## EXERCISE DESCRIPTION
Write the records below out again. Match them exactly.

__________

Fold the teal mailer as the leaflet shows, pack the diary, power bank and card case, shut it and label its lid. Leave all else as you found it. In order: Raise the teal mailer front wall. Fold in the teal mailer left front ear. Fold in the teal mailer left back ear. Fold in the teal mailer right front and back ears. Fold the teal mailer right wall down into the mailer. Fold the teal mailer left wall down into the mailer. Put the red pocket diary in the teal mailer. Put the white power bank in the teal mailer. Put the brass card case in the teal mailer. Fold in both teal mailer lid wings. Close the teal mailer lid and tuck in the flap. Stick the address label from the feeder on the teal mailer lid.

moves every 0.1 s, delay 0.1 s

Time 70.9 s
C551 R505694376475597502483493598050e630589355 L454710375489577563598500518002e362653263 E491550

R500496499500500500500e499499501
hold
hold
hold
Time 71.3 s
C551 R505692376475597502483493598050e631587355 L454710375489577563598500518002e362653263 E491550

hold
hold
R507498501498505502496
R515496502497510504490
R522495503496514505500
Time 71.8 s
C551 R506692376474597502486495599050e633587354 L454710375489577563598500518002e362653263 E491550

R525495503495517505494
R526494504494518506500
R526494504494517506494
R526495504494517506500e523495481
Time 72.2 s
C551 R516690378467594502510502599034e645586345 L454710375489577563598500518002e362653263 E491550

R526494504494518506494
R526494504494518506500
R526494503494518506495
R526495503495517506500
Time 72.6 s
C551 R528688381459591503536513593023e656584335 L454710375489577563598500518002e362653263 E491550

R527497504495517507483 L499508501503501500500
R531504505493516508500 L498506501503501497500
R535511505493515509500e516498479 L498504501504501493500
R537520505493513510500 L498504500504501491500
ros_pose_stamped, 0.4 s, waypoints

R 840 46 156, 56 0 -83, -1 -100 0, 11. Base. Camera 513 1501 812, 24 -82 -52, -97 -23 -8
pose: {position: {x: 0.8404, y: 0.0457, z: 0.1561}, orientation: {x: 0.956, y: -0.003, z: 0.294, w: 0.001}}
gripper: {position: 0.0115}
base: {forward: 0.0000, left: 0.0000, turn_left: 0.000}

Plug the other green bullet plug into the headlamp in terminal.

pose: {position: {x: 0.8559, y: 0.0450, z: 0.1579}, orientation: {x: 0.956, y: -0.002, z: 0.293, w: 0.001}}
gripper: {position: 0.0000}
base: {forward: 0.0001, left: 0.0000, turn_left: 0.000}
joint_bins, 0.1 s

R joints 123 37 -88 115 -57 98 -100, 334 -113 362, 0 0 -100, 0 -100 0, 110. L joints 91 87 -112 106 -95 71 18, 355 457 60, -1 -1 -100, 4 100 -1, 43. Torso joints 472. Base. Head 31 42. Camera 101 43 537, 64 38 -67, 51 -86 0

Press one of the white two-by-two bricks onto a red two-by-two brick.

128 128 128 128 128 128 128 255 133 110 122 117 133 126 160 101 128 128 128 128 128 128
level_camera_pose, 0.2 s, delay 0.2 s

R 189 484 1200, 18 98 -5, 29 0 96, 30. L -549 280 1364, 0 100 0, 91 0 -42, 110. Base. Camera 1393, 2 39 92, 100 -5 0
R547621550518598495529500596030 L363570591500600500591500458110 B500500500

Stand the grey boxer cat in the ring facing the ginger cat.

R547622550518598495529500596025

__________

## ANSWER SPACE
Fold the teal mailer as the leaflet shows, pack the diary, power bank and card case, shut it and label its lid. Leave all else as you found it. In order: Raise the teal mailer front wall. Fold in the teal mailer left front ear. Fold in the teal mailer left back ear. Fold in the teal mailer right front and back ears. Fold the teal mailer right wall down into the mailer. Fold the teal mailer left wall down into the mailer. Put the red pocket diary in the teal mailer. Put the white power bank in the teal mailer. Put the brass card case in the teal mailer. Fold in both teal mailer lid wings. Close the teal mailer lid and tuck in the flap. Stick the address label from the feeder on the teal mailer lid.

moves every 0.1 s, delay 0.1 s

Time 70.9 s
C551 R505694376475597502483493598050e630589355 L454710375489577563598500518002e362653263 E491550

R500496499500500500500e499499501
hold
hold
hold
Time 71.3 s
C551 R505692376475597502483493598050e631587355 L454710375489577563598500518002e362653263 E491550

hold
hold
R507498501498505502496
R515496502497510504490
R522495503496514505500
Time 71.8 s
C551 R506692376474597502486495599050e633587354 L454710375489577563598500518002e362653263 E491550

R525495503495517505494
R526494504494518506500
R526494504494517506494
R526495504494517506500e523495481
Time 72.2 s
C551 R516690378467594502510502599034e645586345 L454710375489577563598500518002e362653263 E491550

R526494504494518506494
R526494504494518506500
R526494503494518506495
R526495503495517506500
Time 72.6 s
C551 R528688381459591503536513593023e656584335 L454710375489577563598500518002e362653263 E491550

R527497504495517507483 L499508501503501500500
R531504505493516508500 L498506501503501497500
R535511505493515509500e516498479 L498504501504501493500
R537520505493513510500 L498504500504501491500
ros_pose_stamped, 0.4 s, waypoints

R 840 46 156, 56 0 -83, -1 -100 0, 11. Base. Camera 513 1501 812, 24 -82 -52, -97 -23 -8
pose: {position: {x: 0.8404, y: 0.0457, z: 0.1561}, orientation: {x: 0.956, y: -0.003, z: 0.294, w: 0.001}}
gripper: {position: 0.0115}
base: {forward: 0.0000, left: 0.0000, turn_left: 0.000}

Plug the other green bullet plug into the headlamp in terminal.

pose: {position: {x: 0.8559, y: 0.0450, z: 0.1579}, orientation: {x: 0.956, y: -0.002, z: 0.293, w: 0.001}}
gripper: {position: 0.0000}
base: {forward: 0.0001, left: 0.0000, turn_left: 0.000}
joint_bins, 0.1 s

R joints 123 37 -88 115 -57 98 -100, 334 -113 362, 0 0 -100, 0 -100 0, 110. L joints 91 87 -112 106 -95 71 18, 355 457 60, -1 -1 -100, 4 100 -1, 43. Torso joints 472. Base. Head 31 42. Camera 101 43 537, 64 38 -67, 51 -86 0

Press one of the white two-by-two bricks onto a red two-by-two brick.

128 128 128 128 128 128 128 255 133 110 122 117 133 126 160 101 128 128 128 128 128 128
level_camera_pose, 0.2 s, delay 0.2 s

R 189 484 1200, 18 98 -5, 29 0 96, 30. L -549 280 1364, 0 100 0, 91 0 -42, 110. Base. Camera 1393, 2 39 92, 100 -5 0
R547621550518598495529500596030 L363570591500600500591500458110 B500500500

Stand the grey boxer cat in the ring facing the ginger cat.

R547622550518598495529500596025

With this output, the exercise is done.